Pendant longtemps, ces présentations étaient surtout des démonstrations de faisabilité. Aujourd’hui, plusieurs programmes arrivent à maturité avec des essais de phase 3 positifs, des biomarqueurs de plus en plus robustes et des traitements qui commencent réellement à modifier l’histoire naturelle de certaines maladies.
Petit tour d’horizon des études qui ont marqué ces sessions.
Par le Dr Isabelle Aknin, présidente de l’ARMD
1- Stargardt : plusieurs approches thérapeutiques, enfin des résultats
S’il fallait retenir une maladie cette année, ce serait probablement la maladie de Stargardt.
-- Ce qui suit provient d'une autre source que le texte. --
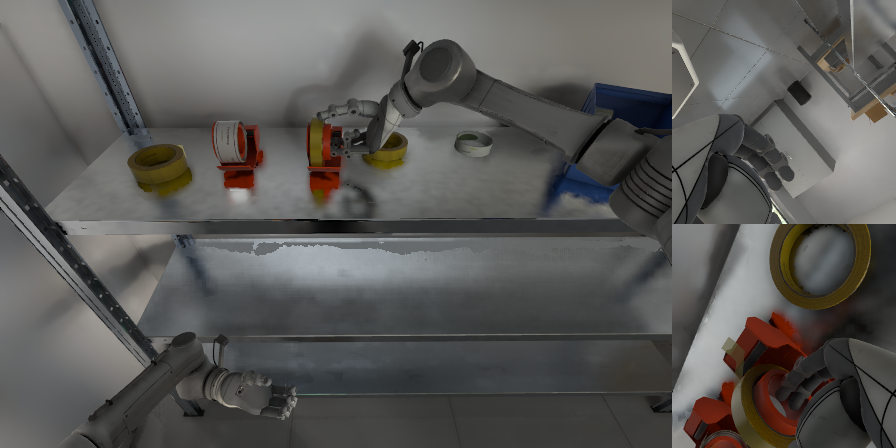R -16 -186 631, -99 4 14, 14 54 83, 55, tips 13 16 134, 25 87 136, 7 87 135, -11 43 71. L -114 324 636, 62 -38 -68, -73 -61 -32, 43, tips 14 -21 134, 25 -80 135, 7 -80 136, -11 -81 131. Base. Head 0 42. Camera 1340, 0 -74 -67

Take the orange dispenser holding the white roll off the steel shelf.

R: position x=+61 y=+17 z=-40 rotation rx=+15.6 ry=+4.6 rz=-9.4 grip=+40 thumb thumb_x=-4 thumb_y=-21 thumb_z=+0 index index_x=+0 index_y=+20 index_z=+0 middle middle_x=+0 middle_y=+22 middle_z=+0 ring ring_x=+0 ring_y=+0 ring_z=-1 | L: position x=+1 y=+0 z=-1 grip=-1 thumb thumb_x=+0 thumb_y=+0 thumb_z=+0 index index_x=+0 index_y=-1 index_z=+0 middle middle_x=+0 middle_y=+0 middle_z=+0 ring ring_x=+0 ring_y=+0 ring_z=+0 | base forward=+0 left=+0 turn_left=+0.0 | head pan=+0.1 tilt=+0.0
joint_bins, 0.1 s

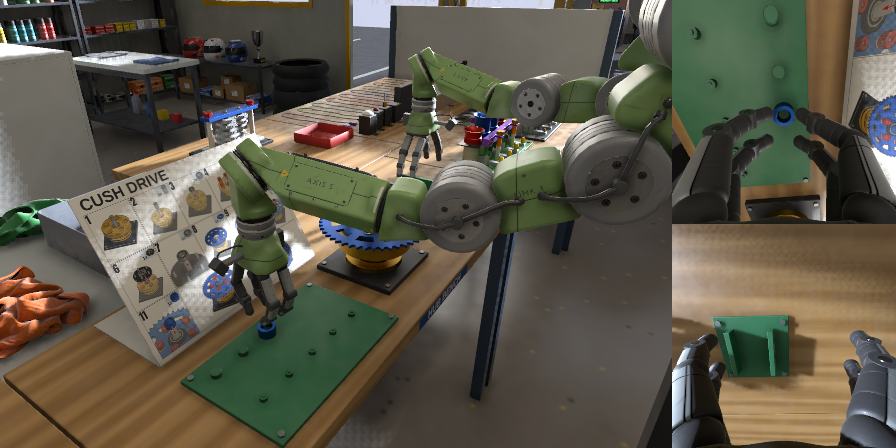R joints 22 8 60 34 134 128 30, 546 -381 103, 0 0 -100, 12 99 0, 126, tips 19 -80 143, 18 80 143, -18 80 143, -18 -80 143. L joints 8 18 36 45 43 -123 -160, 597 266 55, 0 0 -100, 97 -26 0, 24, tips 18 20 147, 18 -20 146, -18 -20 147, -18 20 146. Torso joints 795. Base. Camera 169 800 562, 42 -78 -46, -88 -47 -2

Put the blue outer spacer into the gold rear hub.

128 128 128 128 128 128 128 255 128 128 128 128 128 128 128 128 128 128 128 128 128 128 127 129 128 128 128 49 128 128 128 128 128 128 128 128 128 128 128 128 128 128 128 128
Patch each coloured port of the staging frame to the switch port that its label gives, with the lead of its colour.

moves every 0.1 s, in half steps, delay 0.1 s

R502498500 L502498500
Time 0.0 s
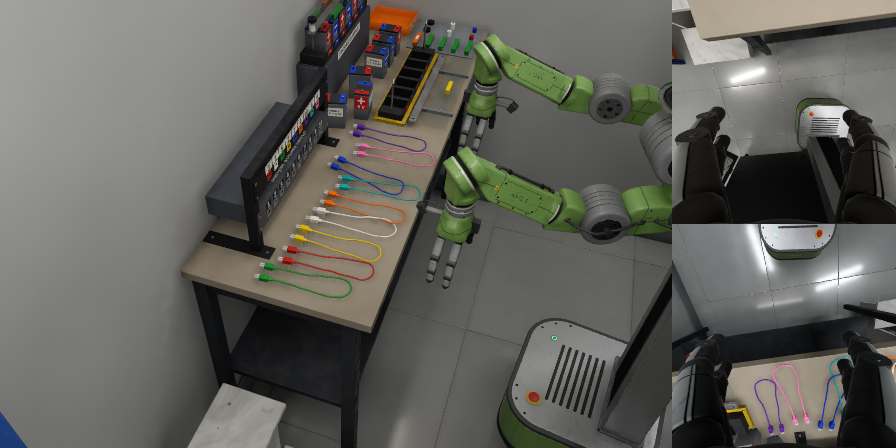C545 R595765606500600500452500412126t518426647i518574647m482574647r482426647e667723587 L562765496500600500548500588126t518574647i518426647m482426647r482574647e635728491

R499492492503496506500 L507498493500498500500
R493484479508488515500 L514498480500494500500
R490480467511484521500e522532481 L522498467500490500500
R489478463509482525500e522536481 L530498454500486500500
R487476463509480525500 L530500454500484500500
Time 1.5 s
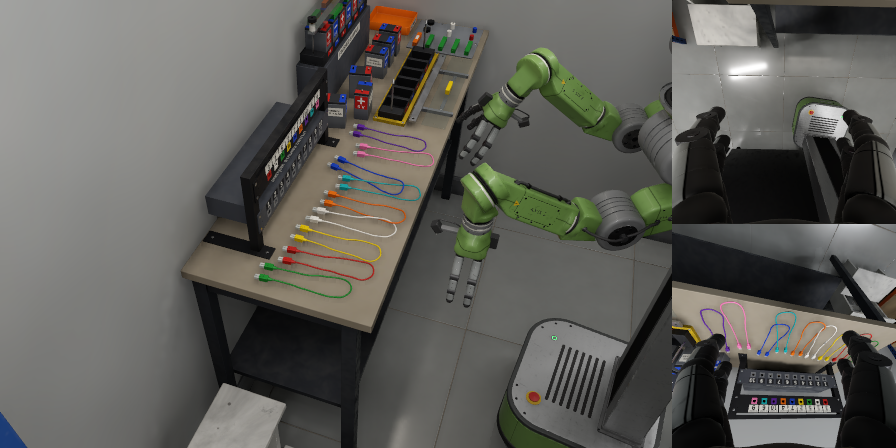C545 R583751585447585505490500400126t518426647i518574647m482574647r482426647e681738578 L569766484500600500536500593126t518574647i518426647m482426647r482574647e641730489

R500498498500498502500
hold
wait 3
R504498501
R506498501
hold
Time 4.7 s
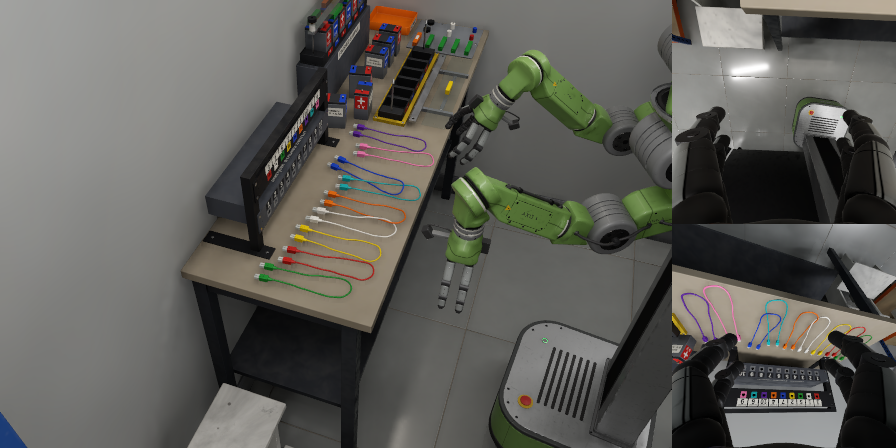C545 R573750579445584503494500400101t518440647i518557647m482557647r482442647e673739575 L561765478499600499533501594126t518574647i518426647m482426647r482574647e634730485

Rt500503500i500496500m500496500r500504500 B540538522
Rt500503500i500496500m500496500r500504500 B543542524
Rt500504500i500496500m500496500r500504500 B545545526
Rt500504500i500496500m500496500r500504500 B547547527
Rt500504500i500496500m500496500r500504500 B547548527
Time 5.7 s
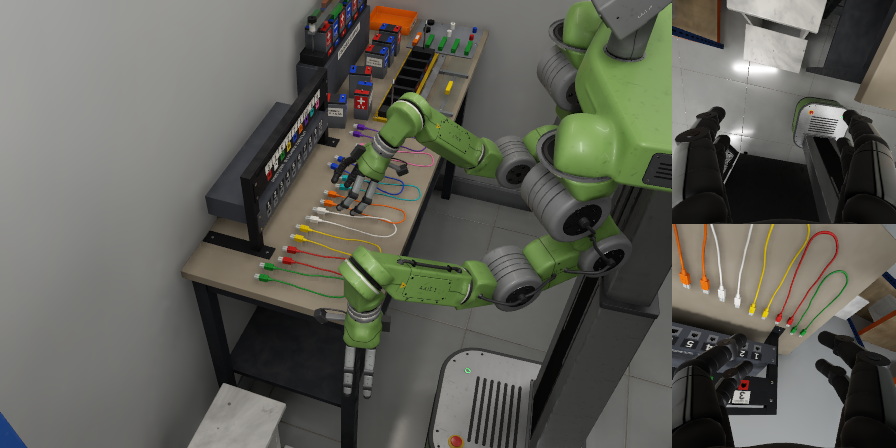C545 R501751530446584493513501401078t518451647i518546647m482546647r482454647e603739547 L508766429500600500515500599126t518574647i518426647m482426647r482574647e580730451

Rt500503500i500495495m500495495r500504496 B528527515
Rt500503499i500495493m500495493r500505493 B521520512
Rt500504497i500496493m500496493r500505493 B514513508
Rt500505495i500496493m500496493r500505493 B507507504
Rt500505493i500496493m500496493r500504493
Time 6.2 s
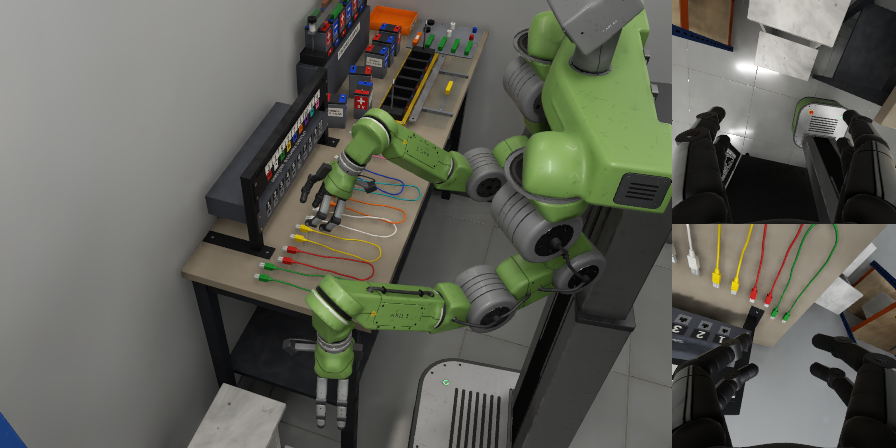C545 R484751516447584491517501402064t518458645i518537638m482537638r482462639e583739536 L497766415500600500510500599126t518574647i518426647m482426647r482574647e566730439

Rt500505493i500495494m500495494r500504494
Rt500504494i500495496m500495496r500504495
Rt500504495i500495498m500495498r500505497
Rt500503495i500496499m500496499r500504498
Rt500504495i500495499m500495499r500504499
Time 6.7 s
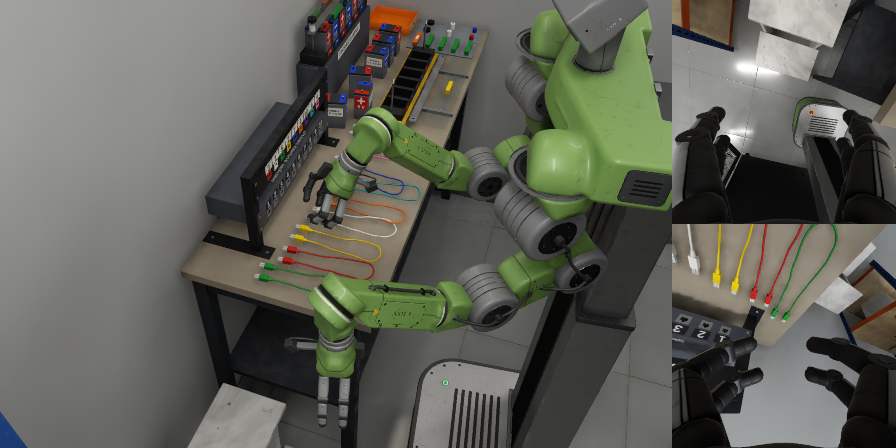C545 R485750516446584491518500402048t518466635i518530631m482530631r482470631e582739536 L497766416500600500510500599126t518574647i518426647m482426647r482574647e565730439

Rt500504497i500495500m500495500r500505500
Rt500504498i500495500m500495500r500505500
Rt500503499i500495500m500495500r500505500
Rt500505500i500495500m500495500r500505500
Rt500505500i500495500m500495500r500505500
Jamais autant de stratégies thérapeutiques n’avaient été présentées simultanément.
a – Tinlarebant : la première phase 3 positive
Le résultat le plus attendu concernait l’essai DRAGON, présenté par Paul Bernstein.
Le tinlarebant est un traitement oral qui diminue les concentrations circulantes de RBP4, réduisant ainsi l’apport de vitamine A à la rétine et donc la formation des bisrétinoïdes toxiques responsables de l’accumulation de lipofuscine dans les mutations ABCA4.
Les résultats sont impressionnants.
À 25 mois, le traitement ralentit de 35,7 % la progression de l’atrophie (DDAF) par rapport au placebo (p = 0,0033).
Il s’agit de l’un des premiers essais de phase 3 montrant un véritable ralentissement structurel de la maladie de Stargardt.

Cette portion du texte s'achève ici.